数を表す方法を「記数法」といいます。現在使われている記数法が発見されるまでは,
次のように国や時代によってさまざまな記数法が使われていました。
古代エジプトや古代中国の記数法では,大きな数を表すたびに新しい記号が必要になるため,
大変不便でした。一方,古代インドでは,0を使った記数法が発見されました。数が置かれた
場所によって位を表す「位取り」という考え方と,位に何もないことを表す「0」という数の
発見によって,私たちはたった10個の数字(0,1,2,3,4,5,6,7,8,9)で,
どんな数でも表せるようになりました。
では,0より小さい負の数は,どこで,どのようにして生まれたのでしょうか。
負の数を認めた最初の人は,0の発見者でもあるインドの人といわれています。
中国でも紀元前から,負の数が使われていたようです。中国では,数の計算に「算木」とよばれる細長い直方体の形をした計算用具が使われていました。算木は赤と黒の2色に着色され,
赤は正の数を,黒は負の数を表していました。
日本では,江戸時代の数学者が,
そろばんと並んで,「算盤」と呼ばれる
格子を書いた布の上で算木を使ったよ。
インドでも7世紀ごろには,負の数を使った計算が行われていました。
ブラーマグプタ(598〜660)は,正の数を財産,負の数を借金という考えに結びつけたり,
方向が互いに反対であるものに対して使ったりしました。
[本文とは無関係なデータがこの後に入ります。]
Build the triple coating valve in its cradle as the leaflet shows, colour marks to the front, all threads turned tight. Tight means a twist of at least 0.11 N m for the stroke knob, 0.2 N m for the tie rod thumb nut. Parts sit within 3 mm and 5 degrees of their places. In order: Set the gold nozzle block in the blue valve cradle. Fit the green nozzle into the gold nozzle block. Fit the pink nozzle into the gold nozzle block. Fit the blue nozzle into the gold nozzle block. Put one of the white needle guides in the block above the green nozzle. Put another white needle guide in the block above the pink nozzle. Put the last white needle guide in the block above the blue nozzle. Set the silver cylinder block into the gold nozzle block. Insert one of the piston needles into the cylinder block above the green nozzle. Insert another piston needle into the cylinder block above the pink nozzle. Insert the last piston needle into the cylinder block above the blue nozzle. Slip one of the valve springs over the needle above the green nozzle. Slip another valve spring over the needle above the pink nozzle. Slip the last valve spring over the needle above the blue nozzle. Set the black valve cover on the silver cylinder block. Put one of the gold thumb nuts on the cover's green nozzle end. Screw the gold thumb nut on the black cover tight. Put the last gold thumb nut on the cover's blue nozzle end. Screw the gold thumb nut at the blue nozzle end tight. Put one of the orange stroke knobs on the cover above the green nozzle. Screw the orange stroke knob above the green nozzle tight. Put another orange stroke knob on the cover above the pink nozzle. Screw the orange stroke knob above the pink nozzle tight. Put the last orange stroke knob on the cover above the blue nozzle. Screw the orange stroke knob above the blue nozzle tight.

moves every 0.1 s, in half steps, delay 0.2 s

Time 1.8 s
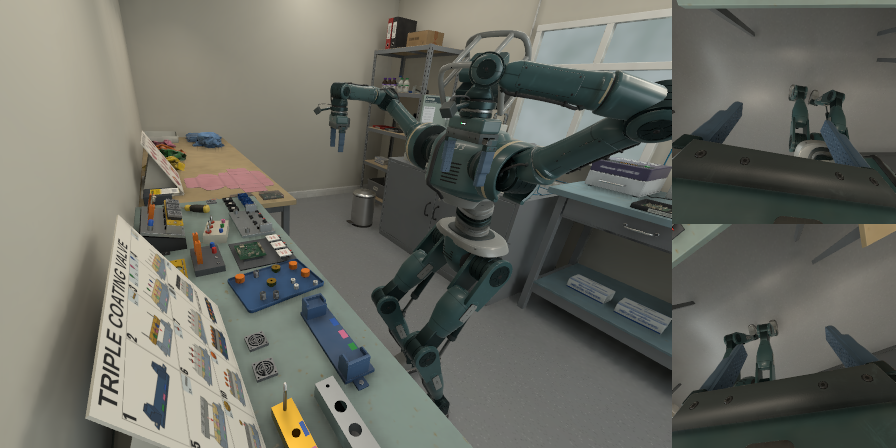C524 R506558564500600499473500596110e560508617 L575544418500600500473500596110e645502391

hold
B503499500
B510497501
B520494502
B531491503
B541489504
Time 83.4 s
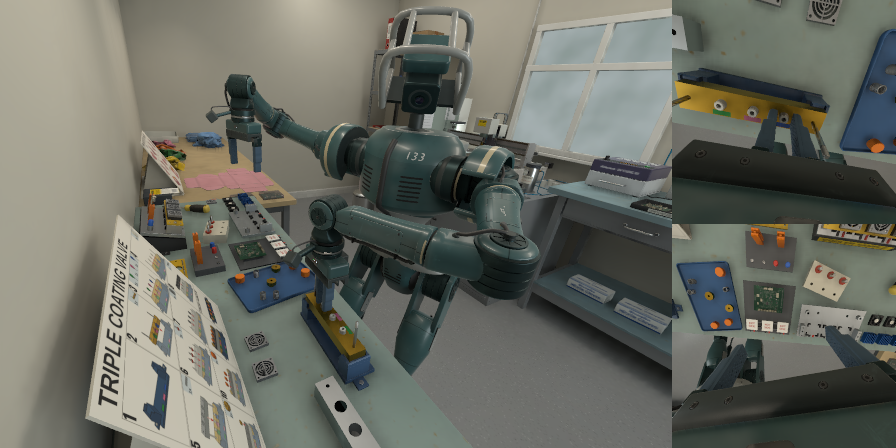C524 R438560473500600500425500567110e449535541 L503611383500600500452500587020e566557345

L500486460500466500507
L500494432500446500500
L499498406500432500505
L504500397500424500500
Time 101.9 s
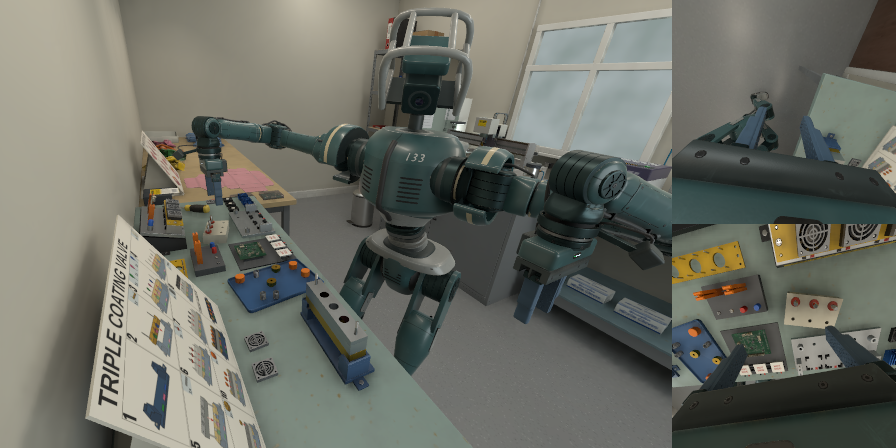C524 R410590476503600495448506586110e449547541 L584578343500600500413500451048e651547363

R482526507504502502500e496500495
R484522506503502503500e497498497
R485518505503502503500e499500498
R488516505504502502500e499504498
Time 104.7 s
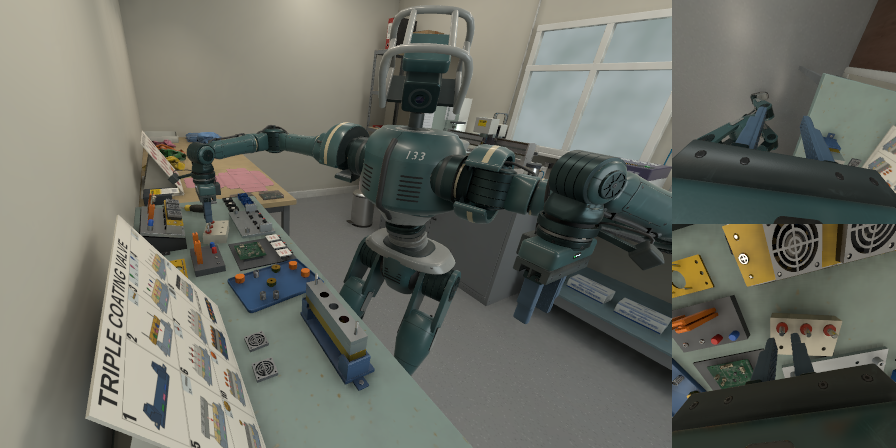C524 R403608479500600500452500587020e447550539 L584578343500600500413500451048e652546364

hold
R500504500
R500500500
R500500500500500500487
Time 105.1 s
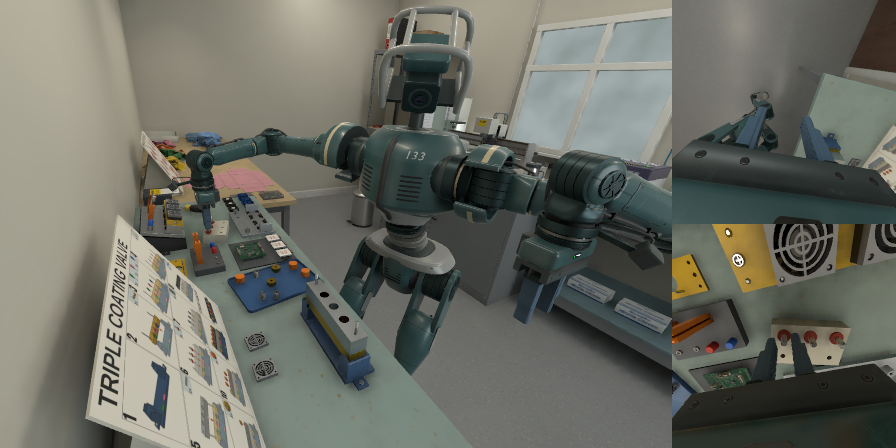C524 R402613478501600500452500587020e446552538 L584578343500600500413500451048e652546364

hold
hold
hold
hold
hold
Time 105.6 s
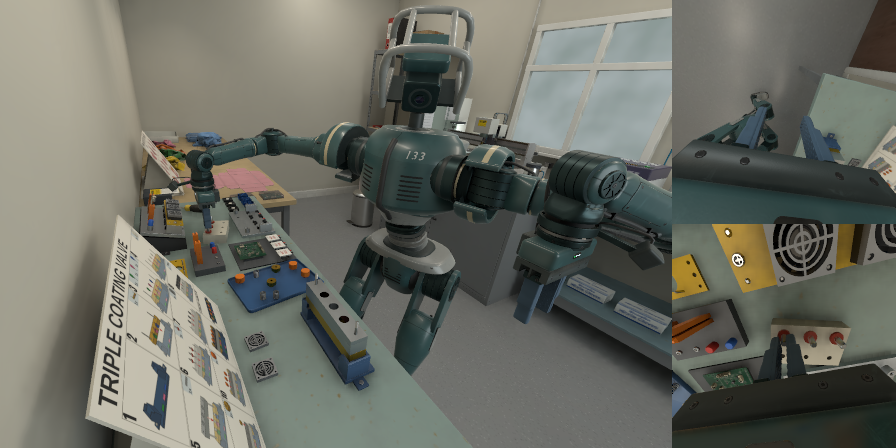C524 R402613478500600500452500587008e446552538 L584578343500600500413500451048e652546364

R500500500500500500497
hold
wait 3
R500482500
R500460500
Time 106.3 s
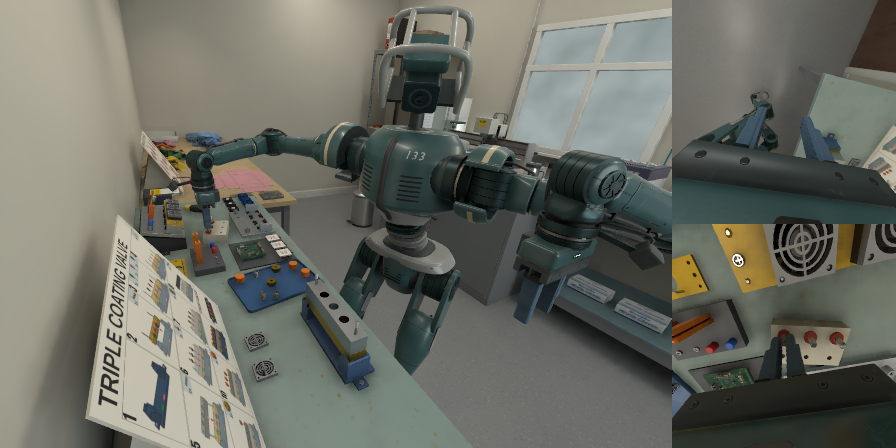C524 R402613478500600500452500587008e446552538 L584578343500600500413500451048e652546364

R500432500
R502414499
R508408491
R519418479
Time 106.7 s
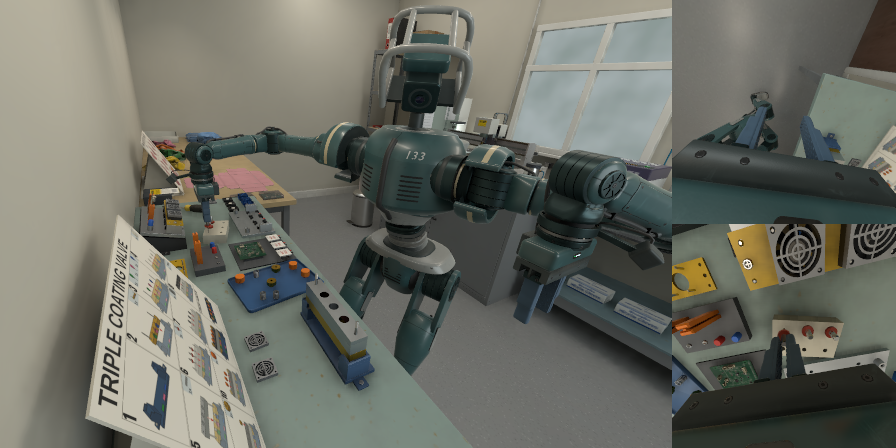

しかし,このような意味でしか
使われなかったため,(負の数)×(負の数)が理解されませんでした。
一方,ヨーロッパでは,負の数は「不条理な数」,「無いものより小さい数」と考えられ,
その存在は,長い間否定し続けられてきました。負の数が数として認められたのは,
17世紀になってからのことです。フランスの数学者であり,哲学者でもあったデカルト
(1596〜1650)が座標の考えを発見したことがそのきっかけとなりました。